HTTP / 3 is the next version of col, which is currently being developed. But 60% of the web has still not upgraded to HTTP / 2 yet, which has been out since 2012 and has widespread support. How to enable it in Nginx and Apache.
What does HTTP / 2 do?
If you are not into HTTP / 2, you are probably using HTTP / 1.1, which was released in 1999 when web pages were just a single HTML file. Nowadays, web pages make several requests for images, CSS and JS, and although you should try to cut as much as possible on extra requests, it is not possible to set your technology back to 1999.
However, HTTP / 1.1 has a problem, as it can only transmit one data stream per connection. This means that each file is downloaded in turn, regardless of the user’s internet speed, which can be a major downturn, especially on large websites with many files.
HTTP / 2 addresses this by allowing multiple requests to be downloaded in parallel over the same TCP connection, along with adding other features, such as master compression and the ability to drive files directly to clients.

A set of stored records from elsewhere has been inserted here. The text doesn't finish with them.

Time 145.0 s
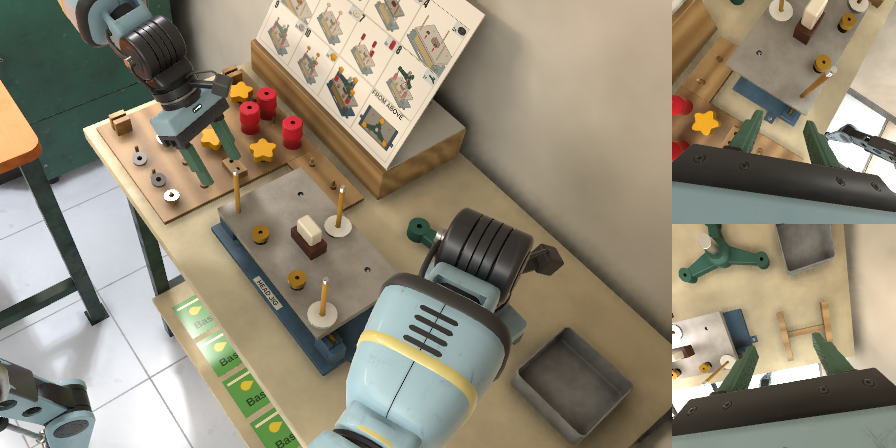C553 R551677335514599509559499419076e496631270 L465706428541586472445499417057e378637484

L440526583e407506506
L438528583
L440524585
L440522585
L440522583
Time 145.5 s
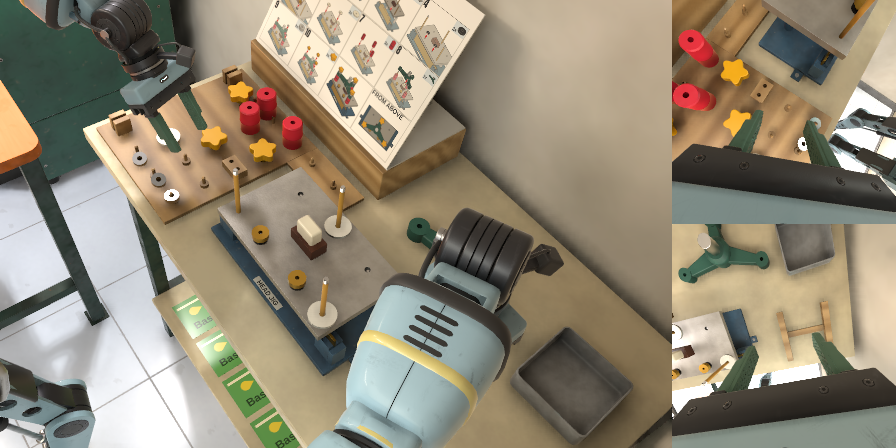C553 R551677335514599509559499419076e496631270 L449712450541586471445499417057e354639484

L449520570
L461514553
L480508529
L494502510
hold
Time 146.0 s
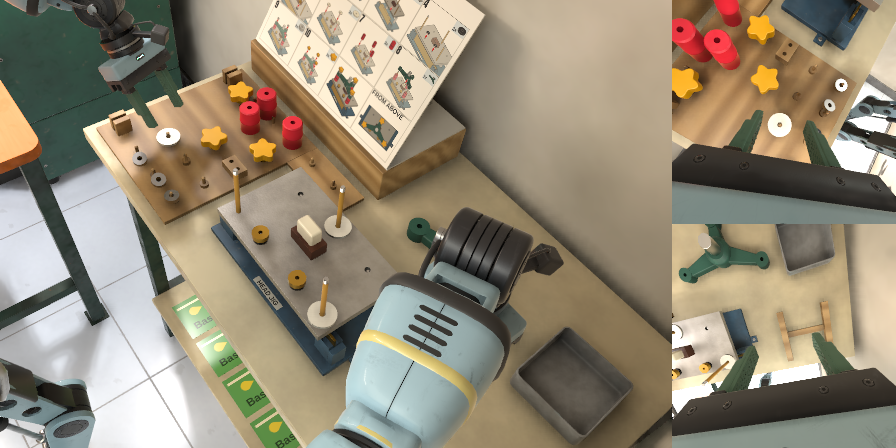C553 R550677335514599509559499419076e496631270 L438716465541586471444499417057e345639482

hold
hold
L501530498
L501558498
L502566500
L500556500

HTTP / 3 will soon be released and rebuild the transport layer to work over UDP rather than TCP, on a new protocol called QUIC. It is in its early stages, but HTTP / 2 has already been widely used and drives 40% of the internet. You can already activate it if you have not already done so.
Enable HTTP / 2 in Nginx and Apache
HTTP / 2 support has been baked in Nginx and Apache for several years now, but it is not on by default, so you need to enable it manually.
An alert of HTTP / 2 is that you must serve HTTP / 2 over a secure TLS connection, which means you must have an SSL certificate installed and configured, and force the use of HTTPS everywhere. However, this is not a problem, as you should already be doing this. If you have not yet done so, you can read our guide to setting up a free LetsEncrypt certificate.
For Nginx, verify that you are in version 1.9.5 or later by running:
sudo nginx -v
You probably are unless your server is terribly outdated; if so, update your packages:
sudo apt-get update && sudo apt-get upgrade
Then open the configuration file for your nginx Web site in your favorite text editor. It’s probably below
/etc/nginx/sites-available/, either under your domain name or “default.” Change the lines that listen to port 443 to include
listen 443 ssl http2 default_server; listen [::]:443 ssl http2 default_server;
You can check syntax with:
sudo nginx -t
And restart nginx with:
sudo systemctl restart nginx
After that, you should be ready.
You must activate
sudo a2enmod http2
Then add to your Virtual Host definition
Protocols h2 http/1.1
h2 HTTP / 2 and HTTP / 1.1 are used as a fallback for older browsers.
Restart Apache with:
sudo systemctl restart apache2
And the changes should be saved.
Verify the changes
To check if your site is actually using the HTTP / 2 protocol, open Chrome DevTools by right-clicking anywhere and selecting “Inspect.” Go to the “Network” tab and right-click on the heading in the information list to activate “Protocol”:
This shows the protocol for each request.
h2 is what you are looking for:
Do not worry if some external resources are still served via HTTP / 1.1. You will still see the speed benefits of HTTP / 2, as requests to other servers are made via a separate connection. In the above output from howtogeek.com, some scripts for the Disqus commenting system are still served via HTTP / 1.1, which is not good on their part, but there is not much you can do about it. On the other hand, Google actually serves its fonts over QUIC already if you have enabled the flag in Chrome.